Tommasi sulla situazione del Latina

Visita del Presidente AIC ai calciatori della squadra pontina

Il presidente dell'AIC Damiano Tommasi ha fatto visita ai calciatori del Latina, che sta vivendo una difficile situazione societaria: “Siamo venuti a vedere i ragazzi perché questi sono giorni fondamentali” - ha dichiarato Tommasi – “è una situazione che speravamo di non ripercorrere dopo la vicenda Parma ed è un segnale che le norme e i controlli federali non sono all'altezza della situazione e che bisogna lavorare molto. Il tema è soprattutto che il valore della società, che a oggi è determinato principalmente dal titolo sportivo e dagli atleti, va disperso nel momento in cui non c'è l'accettazione dell'esercizio provvisorio. È difficile pensare a dei creditori che possano ottenere qualcosa in più di quello che si può ottenere dal Latina Calcio, se questo patrimonio viene perso. I calciatori possono fare molto poco in questo momento e sperare nella prosecuzione dell'attività e che si trovi il modo di fare un passaggio di proprietà per garantire la prosecuzione della stagione per evitare la dispersione di un patrimonio e del titolo sportivo”.
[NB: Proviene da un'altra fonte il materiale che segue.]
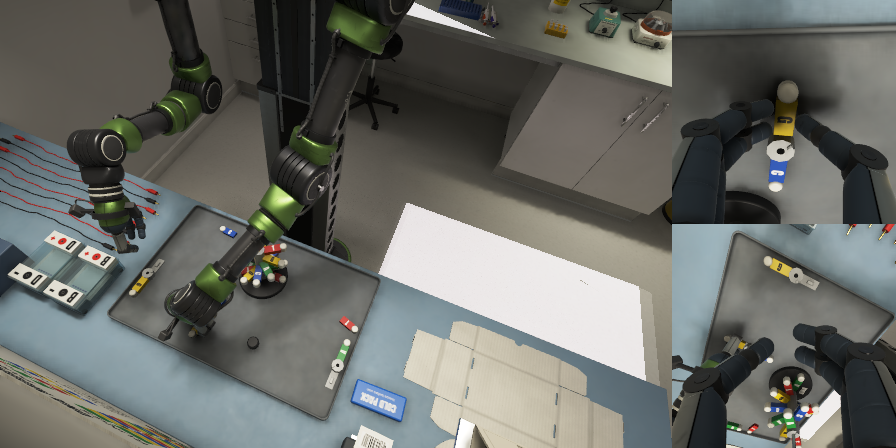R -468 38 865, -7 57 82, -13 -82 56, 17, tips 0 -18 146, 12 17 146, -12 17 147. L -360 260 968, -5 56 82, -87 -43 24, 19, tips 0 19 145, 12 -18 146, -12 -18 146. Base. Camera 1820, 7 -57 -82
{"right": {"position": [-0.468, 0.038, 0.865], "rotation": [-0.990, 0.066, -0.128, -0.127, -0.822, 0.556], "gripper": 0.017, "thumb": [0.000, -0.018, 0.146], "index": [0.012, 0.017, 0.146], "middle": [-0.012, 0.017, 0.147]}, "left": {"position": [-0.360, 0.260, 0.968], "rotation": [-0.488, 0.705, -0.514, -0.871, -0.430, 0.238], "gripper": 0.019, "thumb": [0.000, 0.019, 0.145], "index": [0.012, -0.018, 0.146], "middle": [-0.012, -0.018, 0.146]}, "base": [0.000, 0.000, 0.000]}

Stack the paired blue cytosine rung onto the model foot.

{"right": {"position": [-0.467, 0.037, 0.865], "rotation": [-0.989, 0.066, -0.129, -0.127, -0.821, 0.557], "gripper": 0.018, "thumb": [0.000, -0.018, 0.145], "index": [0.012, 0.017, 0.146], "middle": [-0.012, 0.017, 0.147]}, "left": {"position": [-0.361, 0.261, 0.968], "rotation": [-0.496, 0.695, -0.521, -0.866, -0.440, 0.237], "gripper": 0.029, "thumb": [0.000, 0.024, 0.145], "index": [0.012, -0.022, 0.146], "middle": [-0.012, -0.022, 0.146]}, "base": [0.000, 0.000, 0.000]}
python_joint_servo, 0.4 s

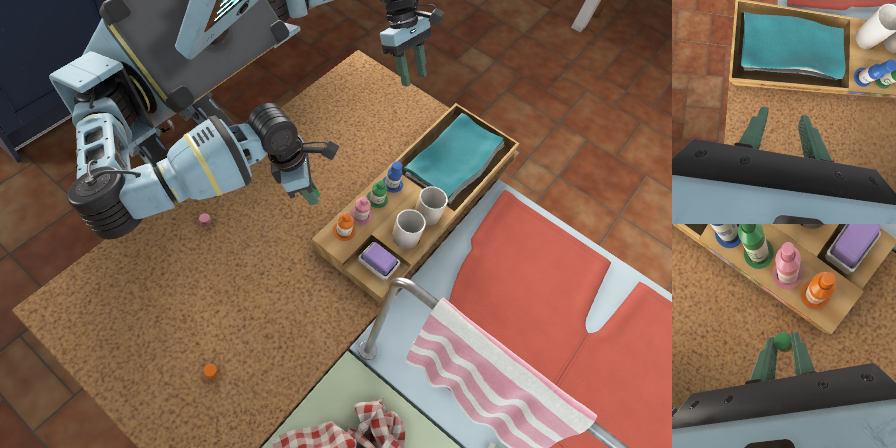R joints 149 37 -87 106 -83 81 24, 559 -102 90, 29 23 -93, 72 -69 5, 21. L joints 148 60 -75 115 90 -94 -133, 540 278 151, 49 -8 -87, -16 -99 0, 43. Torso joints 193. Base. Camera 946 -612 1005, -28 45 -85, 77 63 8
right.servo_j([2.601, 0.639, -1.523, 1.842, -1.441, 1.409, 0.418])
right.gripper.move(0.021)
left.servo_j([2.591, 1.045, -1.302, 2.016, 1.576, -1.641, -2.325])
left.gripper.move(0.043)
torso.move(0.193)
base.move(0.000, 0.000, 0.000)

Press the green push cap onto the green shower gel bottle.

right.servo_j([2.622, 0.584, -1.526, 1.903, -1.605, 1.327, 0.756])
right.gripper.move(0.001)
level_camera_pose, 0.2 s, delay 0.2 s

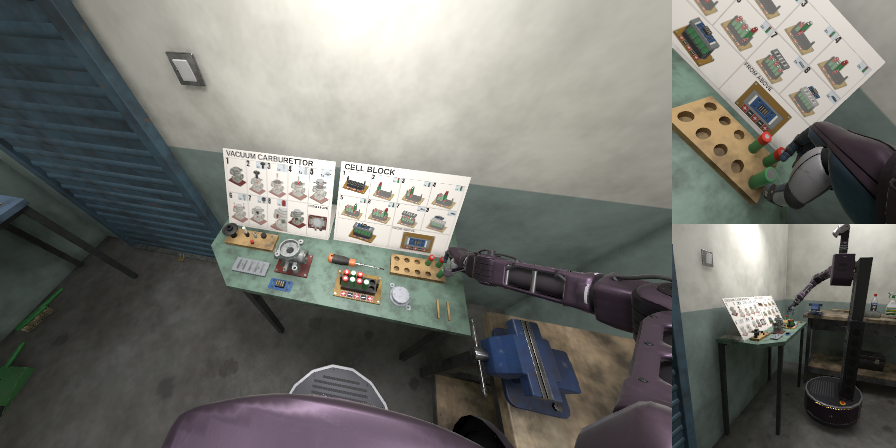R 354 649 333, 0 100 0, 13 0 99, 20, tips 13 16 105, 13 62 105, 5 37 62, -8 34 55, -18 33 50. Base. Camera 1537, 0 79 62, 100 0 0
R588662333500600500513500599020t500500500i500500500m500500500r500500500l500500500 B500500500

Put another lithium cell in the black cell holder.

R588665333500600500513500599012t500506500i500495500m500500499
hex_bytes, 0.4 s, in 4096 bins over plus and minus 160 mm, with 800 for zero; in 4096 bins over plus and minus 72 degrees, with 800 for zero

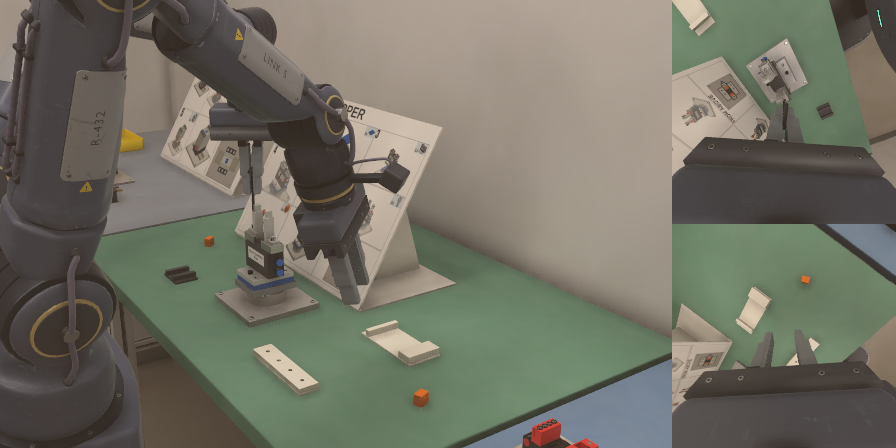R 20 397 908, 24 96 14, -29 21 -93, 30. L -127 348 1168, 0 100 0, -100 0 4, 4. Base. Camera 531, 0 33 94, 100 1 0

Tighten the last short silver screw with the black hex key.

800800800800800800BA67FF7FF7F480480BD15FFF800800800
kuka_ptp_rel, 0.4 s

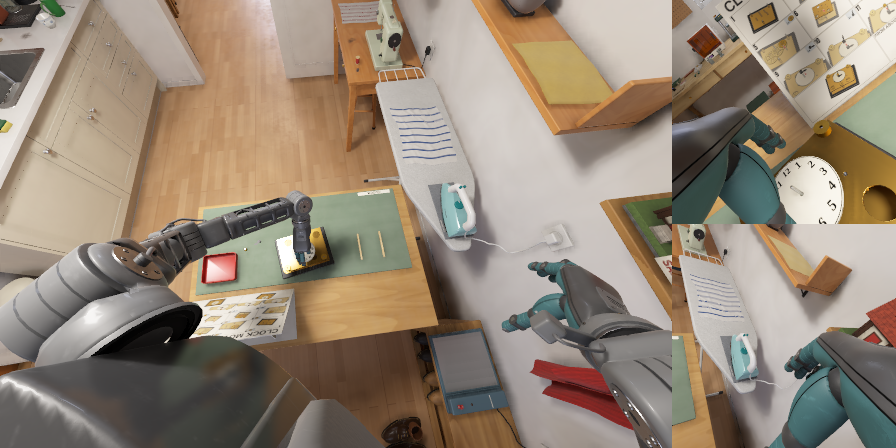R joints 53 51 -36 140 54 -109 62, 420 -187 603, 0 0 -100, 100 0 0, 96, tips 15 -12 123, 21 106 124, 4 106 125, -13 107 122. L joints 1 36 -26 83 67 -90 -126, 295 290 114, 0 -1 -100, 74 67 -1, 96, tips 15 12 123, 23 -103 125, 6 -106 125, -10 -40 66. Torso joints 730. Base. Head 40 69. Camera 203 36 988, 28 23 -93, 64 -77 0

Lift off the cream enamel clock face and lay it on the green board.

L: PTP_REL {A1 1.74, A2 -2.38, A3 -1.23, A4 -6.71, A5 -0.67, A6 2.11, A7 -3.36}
Per il Presidente AIC, in questo momento “serve un ragionamento più ampio rispetto alla semplice gestione aziendale che dia il vero senso e valore di una squadra in B per una città come Latina, sperando che la prosecuzione della stagione ci sia e sperando che qualcuno rilevi il titolo. Non ho parlato di cosa può accadere a livello di campionato visto che l'eventuale esclusione del Latina determinerebbe, a cascata, l'incidenza sulla competizione e sicuramente per il nostro sistema non sarebbe una buona cosa. L'esercizio provvisorio deve vedere le risorse a disposizione e quanto tempo può andare avanti, quante aste si possono fare. È tutta una procedura da rivedere, è stato fatto a Parma pochi anni fa e ci siamo ricascati. Questo vuol dire che le norme attuali non sono in grado di evitare queste situazioni”.